SHEZAF: There's another suspect who was arrested. He's actually now in a house arrest. And he's a very well-known character in the Israeli far-right, in the younger generation of the Israeli far-right. His name is Elisha Yered. He - for a few years - he's very young. He's in his early 20s. And for a few years, he, you know, was some sort of like a spokesperson for the hilltop youth, like we call them. And then when the new Israeli government was formed, he became a spokesperson of a member of Knesset, the Israeli Parliament, called Limon Sun Har Melech. She is a Parliament member from the Otzma Yehudit party, which is a far-right Jewish supremacist party headed by Itamar Ben-gvir.

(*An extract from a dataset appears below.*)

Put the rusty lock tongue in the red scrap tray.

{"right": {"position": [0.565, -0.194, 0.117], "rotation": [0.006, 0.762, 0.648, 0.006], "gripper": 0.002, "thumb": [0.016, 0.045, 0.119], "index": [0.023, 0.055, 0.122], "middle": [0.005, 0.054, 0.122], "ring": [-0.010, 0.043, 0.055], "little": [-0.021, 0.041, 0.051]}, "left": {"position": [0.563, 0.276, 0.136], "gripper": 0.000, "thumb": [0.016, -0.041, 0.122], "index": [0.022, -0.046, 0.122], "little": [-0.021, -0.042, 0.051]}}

ESTRIN: The national security minister.

SHEZAF: Right, the minister in charge of the Israeli police nowadays.

ESTRIN: So you're describing one of the suspects in a recent murder case against a Palestinian who has a direct connection to a member of Israel's current ruling governing coalition. What is going on here, Hagar? I mean, on the one hand, Israeli defense officials and the U.S. are calling these acts of terrorism. On the other hand, we see this connection with the current Israeli government. What is Israel doing about this?

SHEZAF: Right. So I think the first thing that is quite interesting and that is happening now is that there is a certain rift, I would say, between the Israeli security establishment and the Israeli government, or at least some very senior Israeli politicians. Because it's very clear that the Israeli police actually tried quite hard to keep Elisha Yered in detention, and he was eventually released for house arrest. So you see these different kind of forces that are pushing two different directions. And in this particular case, because I think the political stakes are quite high, you see that very clearly.

ESTRIN: Well, Basel Adra, let me end with you. How are Palestinians organizing to respond or to prepare for these kinds of attacks? How do you see the next weeks and months looking?

ADRA: It's really very hopeless. And we don't see any good vision for the future with what's going on, especially a lot of communities, small communities, as I'm saying, start leaving their villages after what happened in Hawara and Turmus Ayya and Burqa that the settlers reached and burned houses and cars. But look at Hawara, for example. They burned dozens of houses and cars. A lot of families were homeless. But there is, like, as Hagar's saying, weekly and daily harassments by settlers and soldiers toward Palestinian communities in order to ethnic cleansing the lands from Palestinians, to push Palestinians out of this land to an exit as Israeli land and to take it for these settlers and these settlements.

And what's happening here on the ground is different with what you say that they are calling this in the ministry as terrorism and the U.S. calling it terrorism, but on the ground, doesn't change. And the only change is happening only very bad. And the settlers and the soldiers by their forces is really changing the de facto on the ground in order to steal this land and so the settlers can have it and settle in it.

ESTRIN: Basel Adra, Palestinian activist and journalist, thank you so much.

ADRA: Thank you.

ESTRIN: And Hagar Shezaf, Israeli journalist with Haaretz. Thank you very much for being with us, Hagar.